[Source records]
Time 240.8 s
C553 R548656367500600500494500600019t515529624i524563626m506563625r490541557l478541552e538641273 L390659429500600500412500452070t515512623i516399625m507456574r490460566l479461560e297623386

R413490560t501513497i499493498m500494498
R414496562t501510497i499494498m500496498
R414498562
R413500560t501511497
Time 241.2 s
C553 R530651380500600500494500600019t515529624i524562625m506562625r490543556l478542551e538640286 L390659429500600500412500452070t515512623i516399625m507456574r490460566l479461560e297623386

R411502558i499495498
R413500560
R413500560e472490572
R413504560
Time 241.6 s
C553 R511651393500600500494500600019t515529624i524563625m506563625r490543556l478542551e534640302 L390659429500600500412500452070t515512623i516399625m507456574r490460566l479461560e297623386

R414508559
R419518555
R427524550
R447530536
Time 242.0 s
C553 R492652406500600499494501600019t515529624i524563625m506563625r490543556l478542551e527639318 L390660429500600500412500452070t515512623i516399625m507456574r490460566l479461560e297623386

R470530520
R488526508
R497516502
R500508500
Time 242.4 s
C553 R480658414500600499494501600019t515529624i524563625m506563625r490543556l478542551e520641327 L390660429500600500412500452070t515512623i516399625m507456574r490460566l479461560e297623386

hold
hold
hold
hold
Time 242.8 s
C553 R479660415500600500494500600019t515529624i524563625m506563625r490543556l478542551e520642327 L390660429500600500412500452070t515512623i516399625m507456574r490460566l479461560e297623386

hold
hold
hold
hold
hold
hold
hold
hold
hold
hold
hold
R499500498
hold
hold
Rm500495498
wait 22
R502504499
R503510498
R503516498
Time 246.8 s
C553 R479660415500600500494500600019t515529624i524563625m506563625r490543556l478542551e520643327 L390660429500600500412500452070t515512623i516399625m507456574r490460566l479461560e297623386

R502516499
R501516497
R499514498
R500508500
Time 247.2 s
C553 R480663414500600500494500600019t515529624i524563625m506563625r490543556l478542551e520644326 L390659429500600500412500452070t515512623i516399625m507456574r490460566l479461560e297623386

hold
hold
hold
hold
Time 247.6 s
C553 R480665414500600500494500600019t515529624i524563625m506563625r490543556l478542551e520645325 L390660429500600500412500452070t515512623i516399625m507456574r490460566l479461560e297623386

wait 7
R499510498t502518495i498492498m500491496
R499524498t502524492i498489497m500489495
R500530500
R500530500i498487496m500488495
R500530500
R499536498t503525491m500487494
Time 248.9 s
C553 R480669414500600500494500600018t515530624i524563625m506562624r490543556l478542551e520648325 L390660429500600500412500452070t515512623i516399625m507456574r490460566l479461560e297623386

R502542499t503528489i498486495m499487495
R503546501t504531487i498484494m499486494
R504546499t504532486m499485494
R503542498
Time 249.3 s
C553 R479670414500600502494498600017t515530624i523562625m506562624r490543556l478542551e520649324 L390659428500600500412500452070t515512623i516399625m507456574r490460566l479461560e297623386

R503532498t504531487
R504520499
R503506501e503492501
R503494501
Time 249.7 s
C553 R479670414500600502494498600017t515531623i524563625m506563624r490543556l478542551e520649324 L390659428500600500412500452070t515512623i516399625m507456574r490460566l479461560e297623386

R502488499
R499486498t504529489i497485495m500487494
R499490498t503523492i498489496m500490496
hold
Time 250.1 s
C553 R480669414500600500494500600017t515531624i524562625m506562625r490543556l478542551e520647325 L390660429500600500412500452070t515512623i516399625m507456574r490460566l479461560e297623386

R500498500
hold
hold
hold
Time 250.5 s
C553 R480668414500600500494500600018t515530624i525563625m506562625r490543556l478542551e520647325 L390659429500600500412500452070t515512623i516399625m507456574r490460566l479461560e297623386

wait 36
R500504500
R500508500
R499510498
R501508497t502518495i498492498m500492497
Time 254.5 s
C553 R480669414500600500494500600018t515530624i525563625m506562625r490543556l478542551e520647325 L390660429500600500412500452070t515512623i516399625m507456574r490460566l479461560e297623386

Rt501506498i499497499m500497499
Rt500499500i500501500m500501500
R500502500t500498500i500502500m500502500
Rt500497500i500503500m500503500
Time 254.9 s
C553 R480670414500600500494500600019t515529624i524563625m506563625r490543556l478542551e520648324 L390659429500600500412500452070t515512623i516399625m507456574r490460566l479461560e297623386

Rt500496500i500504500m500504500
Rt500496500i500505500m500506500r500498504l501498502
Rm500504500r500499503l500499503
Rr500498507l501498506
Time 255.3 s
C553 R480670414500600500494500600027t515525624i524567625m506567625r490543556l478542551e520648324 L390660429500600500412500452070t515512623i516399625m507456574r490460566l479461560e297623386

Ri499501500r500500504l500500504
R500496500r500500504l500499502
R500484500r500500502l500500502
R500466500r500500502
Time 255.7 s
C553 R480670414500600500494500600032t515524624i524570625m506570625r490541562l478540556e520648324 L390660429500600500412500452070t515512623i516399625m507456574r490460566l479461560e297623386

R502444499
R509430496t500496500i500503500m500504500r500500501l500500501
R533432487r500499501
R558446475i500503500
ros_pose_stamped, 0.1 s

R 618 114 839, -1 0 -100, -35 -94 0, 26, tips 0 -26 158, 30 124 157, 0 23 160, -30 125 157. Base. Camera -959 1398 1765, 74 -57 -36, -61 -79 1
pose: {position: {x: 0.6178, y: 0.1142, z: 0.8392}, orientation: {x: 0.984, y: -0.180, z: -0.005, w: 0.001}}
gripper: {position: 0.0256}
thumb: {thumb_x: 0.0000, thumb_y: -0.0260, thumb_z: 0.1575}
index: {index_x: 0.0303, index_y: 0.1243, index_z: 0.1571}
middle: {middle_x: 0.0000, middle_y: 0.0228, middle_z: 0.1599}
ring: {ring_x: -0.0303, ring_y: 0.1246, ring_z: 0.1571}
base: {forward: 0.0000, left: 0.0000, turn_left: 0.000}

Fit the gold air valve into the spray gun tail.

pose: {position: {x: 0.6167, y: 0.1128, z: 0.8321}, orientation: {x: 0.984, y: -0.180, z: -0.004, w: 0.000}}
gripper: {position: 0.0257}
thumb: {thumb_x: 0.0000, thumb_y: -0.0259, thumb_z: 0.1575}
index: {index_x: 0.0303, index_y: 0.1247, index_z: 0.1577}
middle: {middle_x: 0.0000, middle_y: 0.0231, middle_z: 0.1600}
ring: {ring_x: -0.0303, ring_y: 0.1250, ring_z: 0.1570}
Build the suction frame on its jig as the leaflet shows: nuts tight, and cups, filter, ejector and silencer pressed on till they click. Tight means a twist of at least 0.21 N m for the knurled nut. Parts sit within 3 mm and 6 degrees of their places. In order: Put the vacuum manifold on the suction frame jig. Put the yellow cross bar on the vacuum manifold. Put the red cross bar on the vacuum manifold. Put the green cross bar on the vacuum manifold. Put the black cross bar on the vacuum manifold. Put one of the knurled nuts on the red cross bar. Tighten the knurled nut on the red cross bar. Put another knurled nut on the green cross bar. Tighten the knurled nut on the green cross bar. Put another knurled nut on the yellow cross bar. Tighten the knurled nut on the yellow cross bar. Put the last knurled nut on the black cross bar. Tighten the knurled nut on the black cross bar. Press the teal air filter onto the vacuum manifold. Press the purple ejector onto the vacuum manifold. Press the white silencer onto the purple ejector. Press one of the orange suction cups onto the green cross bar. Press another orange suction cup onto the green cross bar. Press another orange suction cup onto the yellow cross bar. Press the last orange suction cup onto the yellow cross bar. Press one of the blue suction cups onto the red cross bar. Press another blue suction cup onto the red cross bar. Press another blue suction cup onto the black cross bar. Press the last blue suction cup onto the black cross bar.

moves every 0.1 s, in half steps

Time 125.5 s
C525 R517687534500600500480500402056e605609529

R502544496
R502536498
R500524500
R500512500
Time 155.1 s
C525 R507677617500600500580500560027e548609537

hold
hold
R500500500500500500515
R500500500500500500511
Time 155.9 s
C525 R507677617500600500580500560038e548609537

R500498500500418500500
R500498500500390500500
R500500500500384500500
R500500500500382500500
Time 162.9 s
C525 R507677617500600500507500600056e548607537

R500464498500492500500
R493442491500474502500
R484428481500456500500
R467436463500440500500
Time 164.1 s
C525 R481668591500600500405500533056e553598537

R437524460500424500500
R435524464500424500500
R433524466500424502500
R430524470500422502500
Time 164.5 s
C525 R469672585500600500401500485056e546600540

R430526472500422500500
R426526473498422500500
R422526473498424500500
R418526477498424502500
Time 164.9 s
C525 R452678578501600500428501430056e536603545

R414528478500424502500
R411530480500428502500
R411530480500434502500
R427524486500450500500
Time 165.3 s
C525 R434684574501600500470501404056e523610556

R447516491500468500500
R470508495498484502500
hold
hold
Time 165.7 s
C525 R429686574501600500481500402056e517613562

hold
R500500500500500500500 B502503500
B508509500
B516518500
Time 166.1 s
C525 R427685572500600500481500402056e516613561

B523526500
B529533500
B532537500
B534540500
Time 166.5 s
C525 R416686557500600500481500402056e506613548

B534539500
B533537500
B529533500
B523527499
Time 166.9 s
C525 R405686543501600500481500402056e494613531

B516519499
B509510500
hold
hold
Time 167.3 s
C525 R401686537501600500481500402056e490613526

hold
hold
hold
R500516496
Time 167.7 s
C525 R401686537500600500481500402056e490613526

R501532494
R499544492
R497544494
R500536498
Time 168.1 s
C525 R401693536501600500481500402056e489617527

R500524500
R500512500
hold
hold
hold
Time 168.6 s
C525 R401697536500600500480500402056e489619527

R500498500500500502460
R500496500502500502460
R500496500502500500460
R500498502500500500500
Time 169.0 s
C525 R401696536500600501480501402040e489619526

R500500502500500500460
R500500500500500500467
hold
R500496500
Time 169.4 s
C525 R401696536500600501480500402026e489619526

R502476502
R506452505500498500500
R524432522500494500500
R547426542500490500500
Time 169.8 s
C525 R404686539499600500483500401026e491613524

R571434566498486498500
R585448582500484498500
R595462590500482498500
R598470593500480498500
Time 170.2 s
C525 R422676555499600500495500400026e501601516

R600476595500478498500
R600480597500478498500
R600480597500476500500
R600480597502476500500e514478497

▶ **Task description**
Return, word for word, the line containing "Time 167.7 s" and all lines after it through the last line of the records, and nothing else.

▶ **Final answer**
Time 167.7 s
C525 R401686537500600500481500402056e490613526

R501532494
R499544492
R497544494
R500536498
Time 168.1 s
C525 R401693536501600500481500402056e489617527

R500524500
R500512500
hold
hold
hold
Time 168.6 s
C525 R401697536500600500480500402056e489619527

R500498500500500502460
R500496500502500502460
R500496500502500500460
R500498502500500500500
Time 169.0 s
C525 R401696536500600501480501402040e489619526

R500500502500500500460
R500500500500500500467
hold
R500496500
Time 169.4 s
C525 R401696536500600501480500402026e489619526

R502476502
R506452505500498500500
R524432522500494500500
R547426542500490500500
Time 169.8 s
C525 R404686539499600500483500401026e491613524

R571434566498486498500
R585448582500484498500
R595462590500482498500
R598470593500480498500
Time 170.2 s
C525 R422676555499600500495500400026e501601516

R600476595500478498500
R600480597500478498500
R600480597500476500500
R600480597502476500500e514478497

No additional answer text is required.